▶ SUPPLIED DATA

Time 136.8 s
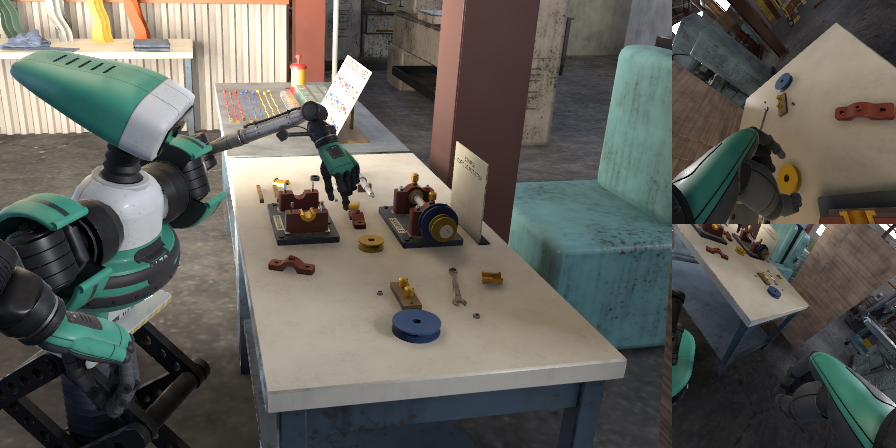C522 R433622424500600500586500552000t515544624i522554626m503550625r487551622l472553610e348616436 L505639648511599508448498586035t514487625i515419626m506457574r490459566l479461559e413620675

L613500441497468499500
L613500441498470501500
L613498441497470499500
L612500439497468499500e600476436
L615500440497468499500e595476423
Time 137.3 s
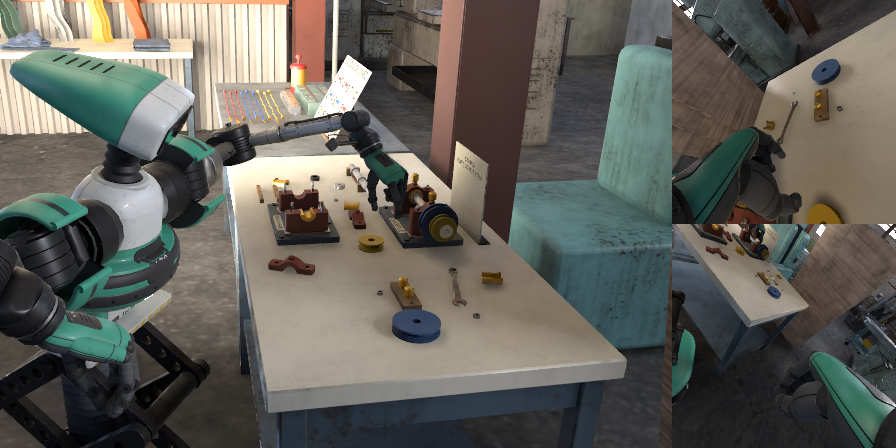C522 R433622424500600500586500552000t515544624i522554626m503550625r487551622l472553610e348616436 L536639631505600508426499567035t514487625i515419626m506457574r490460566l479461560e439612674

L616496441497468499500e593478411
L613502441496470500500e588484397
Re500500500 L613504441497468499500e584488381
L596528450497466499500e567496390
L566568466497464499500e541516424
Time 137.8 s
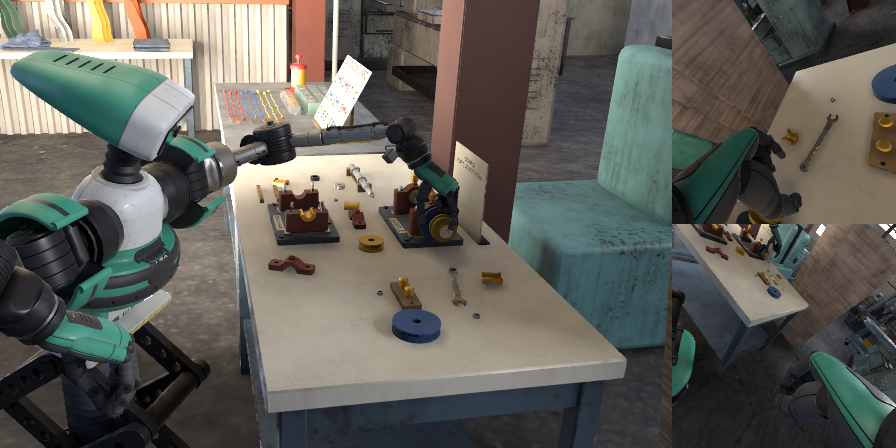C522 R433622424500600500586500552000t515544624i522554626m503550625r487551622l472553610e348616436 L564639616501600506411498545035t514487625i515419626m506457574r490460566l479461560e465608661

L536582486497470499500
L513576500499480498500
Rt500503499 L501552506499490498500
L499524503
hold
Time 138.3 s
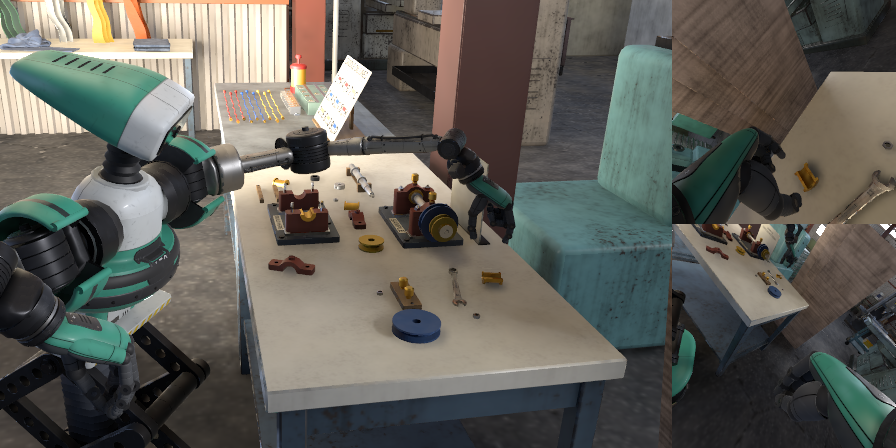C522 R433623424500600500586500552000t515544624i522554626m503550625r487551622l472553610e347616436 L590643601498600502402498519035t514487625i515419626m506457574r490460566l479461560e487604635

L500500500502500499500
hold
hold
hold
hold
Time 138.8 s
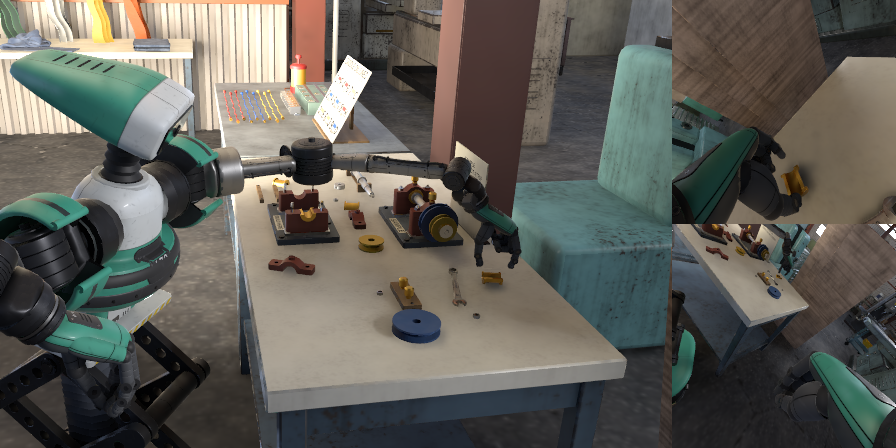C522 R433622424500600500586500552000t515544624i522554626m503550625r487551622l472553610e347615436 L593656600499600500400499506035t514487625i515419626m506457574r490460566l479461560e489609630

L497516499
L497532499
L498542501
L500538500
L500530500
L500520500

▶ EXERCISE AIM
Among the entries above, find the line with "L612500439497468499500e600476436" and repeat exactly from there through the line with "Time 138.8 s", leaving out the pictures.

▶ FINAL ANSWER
L612500439497468499500e600476436
L615500440497468499500e595476423
Time 137.3 s
C522 R433622424500600500586500552000t515544624i522554626m503550625r487551622l472553610e348616436 L536639631505600508426499567035t514487625i515419626m506457574r490460566l479461560e439612674

L616496441497468499500e593478411
L613502441496470500500e588484397
Re500500500 L613504441497468499500e584488381
L596528450497466499500e567496390
L566568466497464499500e541516424
Time 137.8 s
C522 R433622424500600500586500552000t515544624i522554626m503550625r487551622l472553610e348616436 L564639616501600506411498545035t514487625i515419626m506457574r490460566l479461560e465608661

L536582486497470499500
L513576500499480498500
Rt500503499 L501552506499490498500
L499524503
hold
Time 138.3 s
C522 R433623424500600500586500552000t515544624i522554626m503550625r487551622l472553610e347616436 L590643601498600502402498519035t514487625i515419626m506457574r490460566l479461560e487604635

L500500500502500499500
hold
hold
hold
hold
Time 138.8 s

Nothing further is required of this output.